Messina
Lagomarsini: Vive una domenica di ordinaria amministrazione. Nelle uniche occasioni capitate ai calabresi, si fa trovare pronto. Per poco non para anche il rigore di Lio. 6 – Tranquillo.
Caiazzo: Dopo lo spostamento della scorsa settimana al centro della difesa, oggi torna a ricoprire il ruolo assegnatogli da Catalano ad inizio stagione, e gioca bene. 6 – Serenità ritrovata.
Cucinotta: Ad inizio stagione era il sostituto naturale di Chiavaro, oggi è diventato titolare e gioca ogni partita con la grinta di un messinese che vuol andar via da questa categoria. 6,5 – Mastino.
Ignoffo: Lo si sente nominare poche volte oggi, forse perché gli attaccanti del Sambiase sono davvero poca cosa. Lui, però, non sbaglia un tocco e trasmette sicurezza al reparto. 6,5 – Sicurezza.
Caldore: Gioca un primo tempo splendido, mostrando forse il migliore Caldore della stagione, poi nella ripresa commette un’ingenuità, ma è giovane e va bene così. 6,5 – Fluidificante.
Guerriera: Catalano lo preferisce a Parachì, e lui, con l’assist per Corona ed una prestazione tutta grinta e corsa, dimostra il perché, riscattando la prova inguardabile di Paternò. 6,5 – Ottima alternativa.
Bucolo: Corre come un forsennato, spesso proiettandosi anche in fase offensiva. Gli manca solo il gol, poi è uno dei migliori centrocampisti in circolazione per queste categorie. 7 – Soldatino.
Maiorano: Si contende la palma di migliore in campo con Costa Ferreira e con capitan Corona. Oggi qualsiasi cosa passi da centrocampo diventa sua di diritto. 7,5 – Diga.
Costa Ferreira: E’ portoghese ma parla la stessa lingua dei brasiliani.
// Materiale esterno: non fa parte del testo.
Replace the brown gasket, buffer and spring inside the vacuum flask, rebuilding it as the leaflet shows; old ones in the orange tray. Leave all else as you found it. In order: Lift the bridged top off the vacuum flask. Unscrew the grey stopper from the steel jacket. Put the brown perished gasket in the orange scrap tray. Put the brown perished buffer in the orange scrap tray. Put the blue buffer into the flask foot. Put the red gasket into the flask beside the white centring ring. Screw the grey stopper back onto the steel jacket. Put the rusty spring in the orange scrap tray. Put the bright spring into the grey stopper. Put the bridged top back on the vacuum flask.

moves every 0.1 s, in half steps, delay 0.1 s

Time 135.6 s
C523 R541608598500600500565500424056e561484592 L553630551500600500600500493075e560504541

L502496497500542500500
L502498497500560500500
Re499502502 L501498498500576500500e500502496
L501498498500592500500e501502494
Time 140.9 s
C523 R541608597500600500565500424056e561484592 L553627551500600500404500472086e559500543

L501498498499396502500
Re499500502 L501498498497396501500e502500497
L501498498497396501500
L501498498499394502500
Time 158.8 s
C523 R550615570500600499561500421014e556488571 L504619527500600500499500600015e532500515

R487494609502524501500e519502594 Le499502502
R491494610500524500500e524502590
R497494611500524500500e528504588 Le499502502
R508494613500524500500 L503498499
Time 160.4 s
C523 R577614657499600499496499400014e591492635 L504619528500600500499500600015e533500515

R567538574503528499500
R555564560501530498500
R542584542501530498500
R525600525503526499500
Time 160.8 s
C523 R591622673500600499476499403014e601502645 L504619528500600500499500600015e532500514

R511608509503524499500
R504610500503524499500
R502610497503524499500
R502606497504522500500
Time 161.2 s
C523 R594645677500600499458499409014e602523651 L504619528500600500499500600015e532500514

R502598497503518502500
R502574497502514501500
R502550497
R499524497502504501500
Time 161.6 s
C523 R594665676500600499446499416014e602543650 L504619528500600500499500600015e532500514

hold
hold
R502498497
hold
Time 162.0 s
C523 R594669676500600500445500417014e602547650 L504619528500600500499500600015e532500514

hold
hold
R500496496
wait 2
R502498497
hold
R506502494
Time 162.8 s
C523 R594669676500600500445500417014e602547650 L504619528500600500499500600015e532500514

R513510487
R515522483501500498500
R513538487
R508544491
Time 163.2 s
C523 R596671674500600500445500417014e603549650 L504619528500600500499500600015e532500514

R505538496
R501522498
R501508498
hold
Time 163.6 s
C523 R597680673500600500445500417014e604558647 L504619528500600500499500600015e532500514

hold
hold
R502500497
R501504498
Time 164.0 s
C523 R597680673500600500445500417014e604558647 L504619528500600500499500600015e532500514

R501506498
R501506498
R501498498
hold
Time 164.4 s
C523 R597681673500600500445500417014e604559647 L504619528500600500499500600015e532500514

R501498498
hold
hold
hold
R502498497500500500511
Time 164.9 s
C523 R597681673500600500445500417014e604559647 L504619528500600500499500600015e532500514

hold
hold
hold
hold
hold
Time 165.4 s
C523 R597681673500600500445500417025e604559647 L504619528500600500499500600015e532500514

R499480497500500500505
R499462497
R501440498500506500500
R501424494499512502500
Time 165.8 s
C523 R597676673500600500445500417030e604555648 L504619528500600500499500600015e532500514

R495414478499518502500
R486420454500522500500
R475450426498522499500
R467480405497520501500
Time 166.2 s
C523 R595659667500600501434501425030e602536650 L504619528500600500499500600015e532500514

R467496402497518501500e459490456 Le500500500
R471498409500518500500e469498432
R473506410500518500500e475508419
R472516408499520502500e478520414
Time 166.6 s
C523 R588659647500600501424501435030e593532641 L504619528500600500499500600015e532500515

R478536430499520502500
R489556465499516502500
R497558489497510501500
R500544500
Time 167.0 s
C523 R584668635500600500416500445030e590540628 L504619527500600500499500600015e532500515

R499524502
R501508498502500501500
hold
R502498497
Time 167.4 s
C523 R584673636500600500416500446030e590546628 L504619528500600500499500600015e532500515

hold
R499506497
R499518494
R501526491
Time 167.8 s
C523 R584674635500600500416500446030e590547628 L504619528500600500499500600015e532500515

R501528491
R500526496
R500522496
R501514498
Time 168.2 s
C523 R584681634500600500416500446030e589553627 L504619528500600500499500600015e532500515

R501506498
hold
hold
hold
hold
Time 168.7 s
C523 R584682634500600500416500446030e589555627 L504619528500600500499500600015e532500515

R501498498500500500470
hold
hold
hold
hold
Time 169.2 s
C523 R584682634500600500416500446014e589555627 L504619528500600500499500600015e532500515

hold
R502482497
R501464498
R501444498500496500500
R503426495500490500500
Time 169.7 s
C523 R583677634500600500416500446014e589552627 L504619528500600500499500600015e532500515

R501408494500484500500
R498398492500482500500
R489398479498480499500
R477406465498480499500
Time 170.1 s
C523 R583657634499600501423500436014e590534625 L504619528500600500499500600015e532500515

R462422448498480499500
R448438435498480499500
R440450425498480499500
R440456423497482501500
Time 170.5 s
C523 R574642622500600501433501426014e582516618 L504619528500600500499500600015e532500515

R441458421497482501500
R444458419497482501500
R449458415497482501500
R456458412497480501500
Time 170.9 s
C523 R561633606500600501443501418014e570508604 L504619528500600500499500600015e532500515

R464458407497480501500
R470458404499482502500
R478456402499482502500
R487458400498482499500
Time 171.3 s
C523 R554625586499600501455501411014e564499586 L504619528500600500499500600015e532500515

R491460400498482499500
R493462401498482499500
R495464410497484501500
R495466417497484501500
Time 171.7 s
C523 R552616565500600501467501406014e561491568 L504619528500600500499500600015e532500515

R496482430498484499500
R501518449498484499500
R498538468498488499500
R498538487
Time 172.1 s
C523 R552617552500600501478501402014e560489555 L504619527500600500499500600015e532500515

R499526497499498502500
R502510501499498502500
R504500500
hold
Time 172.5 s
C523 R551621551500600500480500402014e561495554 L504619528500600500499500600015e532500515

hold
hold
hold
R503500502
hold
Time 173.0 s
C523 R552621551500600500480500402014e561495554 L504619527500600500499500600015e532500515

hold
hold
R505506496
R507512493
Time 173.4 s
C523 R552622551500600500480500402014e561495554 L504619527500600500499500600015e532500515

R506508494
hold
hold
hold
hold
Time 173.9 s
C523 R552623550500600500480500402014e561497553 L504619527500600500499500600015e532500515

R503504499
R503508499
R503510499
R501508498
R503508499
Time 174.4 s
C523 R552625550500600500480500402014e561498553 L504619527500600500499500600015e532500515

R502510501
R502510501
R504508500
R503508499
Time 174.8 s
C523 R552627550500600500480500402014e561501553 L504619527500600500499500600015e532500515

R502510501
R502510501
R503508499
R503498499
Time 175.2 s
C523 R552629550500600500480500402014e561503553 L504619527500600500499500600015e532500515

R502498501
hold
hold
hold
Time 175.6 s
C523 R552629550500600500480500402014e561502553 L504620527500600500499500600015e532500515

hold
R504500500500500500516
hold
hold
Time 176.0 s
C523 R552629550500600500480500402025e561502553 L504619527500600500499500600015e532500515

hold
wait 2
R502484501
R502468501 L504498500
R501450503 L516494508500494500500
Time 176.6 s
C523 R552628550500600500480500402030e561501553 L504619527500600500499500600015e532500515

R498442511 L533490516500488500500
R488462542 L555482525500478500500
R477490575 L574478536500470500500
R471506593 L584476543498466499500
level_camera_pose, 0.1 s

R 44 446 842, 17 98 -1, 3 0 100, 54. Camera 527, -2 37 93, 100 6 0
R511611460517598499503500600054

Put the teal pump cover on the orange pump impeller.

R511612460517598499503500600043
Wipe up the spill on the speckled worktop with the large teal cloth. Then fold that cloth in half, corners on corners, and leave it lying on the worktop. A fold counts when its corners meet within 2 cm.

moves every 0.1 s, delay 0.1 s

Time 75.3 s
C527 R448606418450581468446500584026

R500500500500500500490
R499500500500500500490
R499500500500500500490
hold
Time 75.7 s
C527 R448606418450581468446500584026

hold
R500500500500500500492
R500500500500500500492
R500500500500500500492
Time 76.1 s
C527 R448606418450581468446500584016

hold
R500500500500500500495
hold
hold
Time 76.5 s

Media gol-minuti giocati pazzesca. Oggi segna il quinto gol con l’Acr e regala l’assist a Chiaria. Con un Savanarola così, troverà più spazio? 8 – Migliore in campo.
Corona: Per il capitano era la 100esima in maglia giallorossa e lui si fa trovare pronto all’appuntamento con il gol che dà il là alla vittoria che permette di sfatare il tabù Sambiase. 7+ – Highlander.
Chiaria: Il milanese è giunto a Messina con tanta umiltà, si è messo al servizio della squadra e, pur lavorando nell’ombra, oggi ha firmato il cartellino per la quinta volta. 6,5 – Arciere silente.

Sambiase
Oggi non ce la sentiamo di addossare la croce ai ragazzini del Sambiase, ben sette scesi in campo sin dal primo minuto per l’indisponibilità degli uomini di maggior spessore tra le fila dei calabresi. Un 6 politico lo concediamo a tutti, con una nota di merito per Curcio (6+ – pericoloso sulla fascia), Lio (6,5 – andato a segno su rigore e neutralizzato da Lagomarsini in altre occasioni) e Casciaro (6,5 – unico lì davanti a tentare la via della rete e a procurarsi il penalty del gol della bandiera).

Allenatori
Catalano (M): La scorsa settimana lo avevamo criticato per il pareggio interno contro la Gelbison, ma oggi ci sentiamo di attribuire gran merito di questa vittoria proprio al mister che lavora in silenzio e alle telecamere preferisce i fatti. Grande mossa quella di cambiare quattro giocatori rispetto al match della scorsa settimana al “San Filippo”. Bel segno quello dato alla squadra con l’ingresso nella ripresa di chi ha calcato meno il terreno di gioco in questa stagione. 7,5 – “Diamo a Cesare quel ch’è di Cesare!”.
Mancini (S): Il Messina è una schiacciasassi, ma con solo questi uomini a disposizione potrà fare ben poco contro un Noto agguerrito e che nel girone di ritorno ha già vinto 8 match su 11.
Con la sconfitta odierna, il Sambiase è precipitato in terz’ultima posizione. La salvezza diretta sembra un miraggio. Sfortunato nel terminare le sostituzioni già ad inizio ripresa.  5 – Sconsolato.